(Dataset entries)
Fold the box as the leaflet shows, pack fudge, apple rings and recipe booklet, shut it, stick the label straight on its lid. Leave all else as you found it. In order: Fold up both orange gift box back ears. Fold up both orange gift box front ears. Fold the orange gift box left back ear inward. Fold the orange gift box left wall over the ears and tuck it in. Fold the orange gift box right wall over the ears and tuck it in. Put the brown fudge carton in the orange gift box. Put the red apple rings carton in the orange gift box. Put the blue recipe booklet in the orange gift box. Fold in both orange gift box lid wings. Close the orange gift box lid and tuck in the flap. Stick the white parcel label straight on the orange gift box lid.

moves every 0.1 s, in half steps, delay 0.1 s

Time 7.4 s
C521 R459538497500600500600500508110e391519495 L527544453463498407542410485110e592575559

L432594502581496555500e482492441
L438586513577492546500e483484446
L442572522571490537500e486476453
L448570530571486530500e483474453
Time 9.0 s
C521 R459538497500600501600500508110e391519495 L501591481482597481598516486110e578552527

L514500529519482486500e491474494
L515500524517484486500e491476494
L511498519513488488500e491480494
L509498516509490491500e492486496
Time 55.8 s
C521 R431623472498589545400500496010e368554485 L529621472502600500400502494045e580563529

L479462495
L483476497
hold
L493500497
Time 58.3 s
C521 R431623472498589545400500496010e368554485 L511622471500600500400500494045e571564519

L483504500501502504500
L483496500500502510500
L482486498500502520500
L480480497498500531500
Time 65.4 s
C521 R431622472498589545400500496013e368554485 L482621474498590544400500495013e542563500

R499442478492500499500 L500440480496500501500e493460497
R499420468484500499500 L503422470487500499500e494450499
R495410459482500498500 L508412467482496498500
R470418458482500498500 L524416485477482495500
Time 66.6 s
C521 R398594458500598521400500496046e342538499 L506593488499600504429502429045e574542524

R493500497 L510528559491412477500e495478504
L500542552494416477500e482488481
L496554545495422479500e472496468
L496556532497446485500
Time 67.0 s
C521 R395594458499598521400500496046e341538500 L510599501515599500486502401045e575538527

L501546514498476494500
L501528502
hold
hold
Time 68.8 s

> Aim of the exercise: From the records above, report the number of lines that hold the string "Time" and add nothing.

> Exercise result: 8